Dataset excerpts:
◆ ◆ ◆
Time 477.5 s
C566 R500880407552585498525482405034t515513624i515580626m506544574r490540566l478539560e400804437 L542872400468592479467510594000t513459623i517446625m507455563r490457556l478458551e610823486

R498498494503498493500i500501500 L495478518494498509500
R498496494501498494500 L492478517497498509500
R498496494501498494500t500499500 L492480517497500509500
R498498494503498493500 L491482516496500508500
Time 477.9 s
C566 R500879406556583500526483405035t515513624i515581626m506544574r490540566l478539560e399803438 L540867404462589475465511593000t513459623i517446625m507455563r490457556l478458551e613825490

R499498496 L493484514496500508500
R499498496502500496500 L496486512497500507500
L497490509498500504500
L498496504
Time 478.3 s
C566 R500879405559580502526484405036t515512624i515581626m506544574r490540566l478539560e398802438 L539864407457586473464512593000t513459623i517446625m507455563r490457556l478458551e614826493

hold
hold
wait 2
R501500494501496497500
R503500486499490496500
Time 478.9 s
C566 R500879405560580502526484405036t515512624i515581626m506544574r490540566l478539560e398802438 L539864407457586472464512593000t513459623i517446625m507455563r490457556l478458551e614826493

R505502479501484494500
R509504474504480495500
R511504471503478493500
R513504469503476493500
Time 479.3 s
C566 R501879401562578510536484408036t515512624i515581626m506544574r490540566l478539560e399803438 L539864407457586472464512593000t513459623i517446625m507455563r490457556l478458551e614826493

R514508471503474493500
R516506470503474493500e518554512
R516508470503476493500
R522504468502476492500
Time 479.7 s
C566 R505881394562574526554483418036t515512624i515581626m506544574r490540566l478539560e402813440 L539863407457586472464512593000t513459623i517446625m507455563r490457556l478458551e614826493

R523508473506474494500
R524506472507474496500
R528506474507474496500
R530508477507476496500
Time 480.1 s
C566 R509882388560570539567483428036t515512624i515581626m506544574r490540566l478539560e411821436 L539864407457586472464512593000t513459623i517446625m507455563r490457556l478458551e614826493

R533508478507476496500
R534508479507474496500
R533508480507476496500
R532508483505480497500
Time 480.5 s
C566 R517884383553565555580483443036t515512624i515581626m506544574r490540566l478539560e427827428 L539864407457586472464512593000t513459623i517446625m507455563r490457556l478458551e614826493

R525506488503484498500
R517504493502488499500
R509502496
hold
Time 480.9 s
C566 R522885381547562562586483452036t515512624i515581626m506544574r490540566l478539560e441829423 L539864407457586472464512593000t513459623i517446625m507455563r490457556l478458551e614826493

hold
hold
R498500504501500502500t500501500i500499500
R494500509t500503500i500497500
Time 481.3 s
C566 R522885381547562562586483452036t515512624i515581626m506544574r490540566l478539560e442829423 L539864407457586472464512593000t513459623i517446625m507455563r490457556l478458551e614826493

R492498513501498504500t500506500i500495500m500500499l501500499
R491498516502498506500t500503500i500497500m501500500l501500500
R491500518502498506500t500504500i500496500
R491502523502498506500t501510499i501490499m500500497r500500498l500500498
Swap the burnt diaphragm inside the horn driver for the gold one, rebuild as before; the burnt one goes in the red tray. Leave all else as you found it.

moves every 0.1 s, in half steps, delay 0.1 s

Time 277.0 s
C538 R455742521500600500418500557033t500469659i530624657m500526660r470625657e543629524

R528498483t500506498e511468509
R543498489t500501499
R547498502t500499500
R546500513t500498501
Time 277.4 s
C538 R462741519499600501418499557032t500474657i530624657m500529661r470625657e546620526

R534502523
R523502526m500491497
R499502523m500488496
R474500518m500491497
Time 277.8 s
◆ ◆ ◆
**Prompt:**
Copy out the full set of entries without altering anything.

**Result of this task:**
Time 477.5 s
C566 R500880407552585498525482405034t515513624i515580626m506544574r490540566l478539560e400804437 L542872400468592479467510594000t513459623i517446625m507455563r490457556l478458551e610823486

R498498494503498493500i500501500 L495478518494498509500
R498496494501498494500 L492478517497498509500
R498496494501498494500t500499500 L492480517497500509500
R498498494503498493500 L491482516496500508500
Time 477.9 s
C566 R500879406556583500526483405035t515513624i515581626m506544574r490540566l478539560e399803438 L540867404462589475465511593000t513459623i517446625m507455563r490457556l478458551e613825490

R499498496 L493484514496500508500
R499498496502500496500 L496486512497500507500
L497490509498500504500
L498496504
Time 478.3 s
C566 R500879405559580502526484405036t515512624i515581626m506544574r490540566l478539560e398802438 L539864407457586473464512593000t513459623i517446625m507455563r490457556l478458551e614826493

hold
hold
wait 2
R501500494501496497500
R503500486499490496500
Time 478.9 s
C566 R500879405560580502526484405036t515512624i515581626m506544574r490540566l478539560e398802438 L539864407457586472464512593000t513459623i517446625m507455563r490457556l478458551e614826493

R505502479501484494500
R509504474504480495500
R511504471503478493500
R513504469503476493500
Time 479.3 s
C566 R501879401562578510536484408036t515512624i515581626m506544574r490540566l478539560e399803438 L539864407457586472464512593000t513459623i517446625m507455563r490457556l478458551e614826493

R514508471503474493500
R516506470503474493500e518554512
R516508470503476493500
R522504468502476492500
Time 479.7 s
C566 R505881394562574526554483418036t515512624i515581626m506544574r490540566l478539560e402813440 L539863407457586472464512593000t513459623i517446625m507455563r490457556l478458551e614826493

R523508473506474494500
R524506472507474496500
R528506474507474496500
R530508477507476496500
Time 480.1 s
C566 R509882388560570539567483428036t515512624i515581626m506544574r490540566l478539560e411821436 L539864407457586472464512593000t513459623i517446625m507455563r490457556l478458551e614826493

R533508478507476496500
R534508479507474496500
R533508480507476496500
R532508483505480497500
Time 480.5 s
C566 R517884383553565555580483443036t515512624i515581626m506544574r490540566l478539560e427827428 L539864407457586472464512593000t513459623i517446625m507455563r490457556l478458551e614826493

R525506488503484498500
R517504493502488499500
R509502496
hold
Time 480.9 s
C566 R522885381547562562586483452036t515512624i515581626m506544574r490540566l478539560e441829423 L539864407457586472464512593000t513459623i517446625m507455563r490457556l478458551e614826493

hold
hold
R498500504501500502500t500501500i500499500
R494500509t500503500i500497500
Time 481.3 s
C566 R522885381547562562586483452036t515512624i515581626m506544574r490540566l478539560e442829423 L539864407457586472464512593000t513459623i517446625m507455563r490457556l478458551e614826493

R492498513501498504500t500506500i500495500m500500499l501500499
R491498516502498506500t500503500i500497500m501500500l501500500
R491500518502498506500t500504500i500496500
R491502523502498506500t501510499i501490499m500500497r500500498l500500498
Swap the burnt diaphragm inside the horn driver for the gold one, rebuild as before; the burnt one goes in the red tray. Leave all else as you found it.

moves every 0.1 s, in half steps, delay 0.1 s

Time 277.0 s
C538 R455742521500600500418500557033t500469659i530624657m500526660r470625657e543629524

R528498483t500506498e511468509
R543498489t500501499
R547498502t500499500
R546500513t500498501
Time 277.4 s
C538 R462741519499600501418499557032t500474657i530624657m500529661r470625657e546620526

R534502523
R523502526m500491497
R499502523m500488496
R474500518m500491497
Time 277.8 s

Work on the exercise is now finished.